Childhood B-Cell Preleukemia Mouse Modeling

Leukemia is the most usual childhood cancer, and B-cell acute lymphoblastic leukemia (B-ALL) is its most common presentation. It has been proposed that pediatric leukemogenesis occurs through a multi-step or multi-hit mechanism that includes both in utero and postnatal steps. Many childhood leukemia-initiating events, such as chromosomal translocations, originate in utero, and studies so far suggest that these first-hits occur at a far higher frequency than the incidence of childhood leukemia itself. The reason why only a small percentage of the children born with such preleukemic hits will develop full-blown leukemia is still a mystery. In order to better understand childhood leukemia, mouse modeling is essential, but only if the multistage process of leukemia can be recapitulated in the model. Therefore, mouse models naturally reproducing the multi-step process of childhood B-ALL will be essential to identify environmental or other factors that are directly linked to increased risk of disease.

Automated summary

Leukemia is the most common cancer in children, with B-cell acute lymphoblastic leukemia (B-ALL) being the most prevalent form.
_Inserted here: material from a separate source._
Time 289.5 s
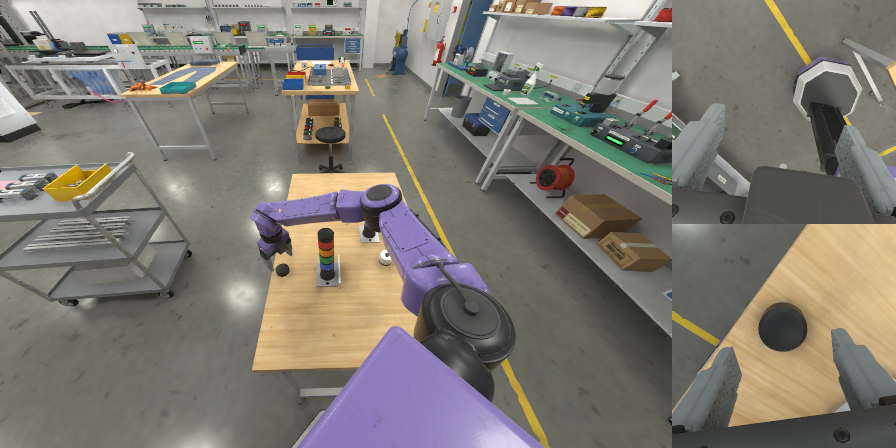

The development of pediatric leukemia is believed to occur through a multi-step or multi-hit mechanism, including prenatal and postnatal steps. Although many initiating events for childhood leukemia occur in utero at a higher frequency than the actual incidence of the disease, the reason why only a small percentage of children with these preleukemic hits develop full-blown leukemia remains unknown. Mouse models that replicate the multi-step process of childhood B-ALL will be crucial in identifying environmental or other factors associated with an increased risk of the disease.